41 yr old male, divorced, in recovery for some years now. To get to the point, I isolate myself everywhere I go, work, home, doesn’t matter. I’m a full time father so I never go out anywhere. I do have a girlfriend of 4 years, for some reason she won’t leave me (yet). I will ignore her texts, and calls, lie and say I didn’t hear it. At work I am alone all day due to the nature of my job, but we do have times of the day where everyone is together and bullshitting. At the beginning of the day, lunch, and the end of the day. I can go weeks on end not saying a word to anyone. Sometimes I’ll joke with someone, but I keep it super short then bounce, into my office area which is separate from the group. In the past I was a piece of shit employee I’ll admit. Since I got clean things have changed and I’d say I’m a great employee now. For whatever reason I get anxious just walking into the room when I know everyone is there. I can hear them talking, and I always assume it’s about me for some reason, so I avoid them altogether. Today I was invited to lunch by a senior guy at work and my response was ” why would I wanna do that”.
The thing is, I probably would have went but the question caught me off guard. In 5 years I eat alone every single day, so I was not expecting that, not to mention my response was a total dick move. I feel like I’m turning into that angry old man that wants to be left alone, but also wants friends…this was eating me alive for quite some time so I had to write this. Thanks for reading

5 comments
  1. As someone who has been on SSRIs for 15 years, I wish I never started and just allowed myself to feel what a felt. Now on SSRIs – I’m not depressed or anxious – cause I don’t feel anything.

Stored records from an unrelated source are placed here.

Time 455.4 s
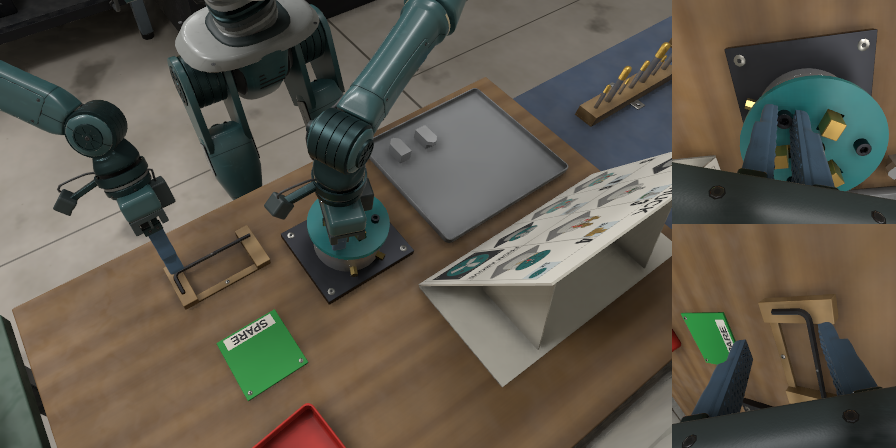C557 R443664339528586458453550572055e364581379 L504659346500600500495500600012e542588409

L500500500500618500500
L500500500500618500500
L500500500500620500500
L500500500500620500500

    I know this isn’t probably the “good advice.” Good advice is to go to therapy and take the SSRIs. I’m just providing a different perspective.

  2. Here’s one impression I get: You are covering the real negative emotion with another negative emotion, crankiness/hostility/negativity. Underneath that is something more vulnerable.

    In terms of how you’re distancing yourself from everyone especially your girlfriend, I would suggest looking into attachment theory and what time in your life this pattern is caused by. Sometimes really understanding what is causing the pattern can loosen its grip on you and give you the space to make more authentic choices.